EUPL-1.2. Do not add dependencies with incompatible licences. The only external runtime dependency is `golang.org/x/text` (BSD-3-Clause, compatible). `go-inference` is an internal Core module.

---

## Adding a New Language

1. Create `locales/<lang>.json` with a complete `gram` block following `docs/grammar-table-spec.md`.
2. Populate `gram.verb` comprehensively — tiers 2 and 3 of the fallback chain are English-only.
3. Populate `gram.noun` with gender fields if the language has grammatical gender.
4. Set `gram.article.by_gender` for gendered article systems.
5. Set `gram.punct.label` correctly — French uses `" :"` (space before colon), English uses `":"`.
6. Populate `gram.signal` lists so the disambiguation tokeniser has language-appropriate determiners and auxiliaries.
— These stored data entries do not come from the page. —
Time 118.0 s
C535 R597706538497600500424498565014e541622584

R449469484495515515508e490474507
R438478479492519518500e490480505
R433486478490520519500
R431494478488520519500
Without these, the tokeniser uses hardcoded English defaults.
7. Add a plural rule function to the `pluralRules` map in `types.go` if the language has non-standard plural categories (beyond one/other).
8. Run `go test ./...` and confirm all existing tests still pass. Add grammar data tests that verify the loaded counts and known values.
9. If the language needs reversal support, verify that `NewTokeniserForLang("<lang>")` builds indexes correctly and that `MatchVerb` / `MatchNoun` return correct results for a sample of forms.

---

## Performance Notes

- `Imprint.Similar` is zero-alloc. Keep it that way — it is called in tight loops during reference comparison.
- `WithSignals()` allocates `SignalBreakdown` on every ambiguous token. It is for diagnostics only; never enable it in the hot path.
- `Multiplier.Expand` allocates heavily (63 allocs for a four-word sentence). If it becomes a bottleneck, pool the token slices.
- The `grammarCache` uses `sync.RWMutex` with read-biased locking. Languages are loaded once at startup and then read-only; this is the intended pattern.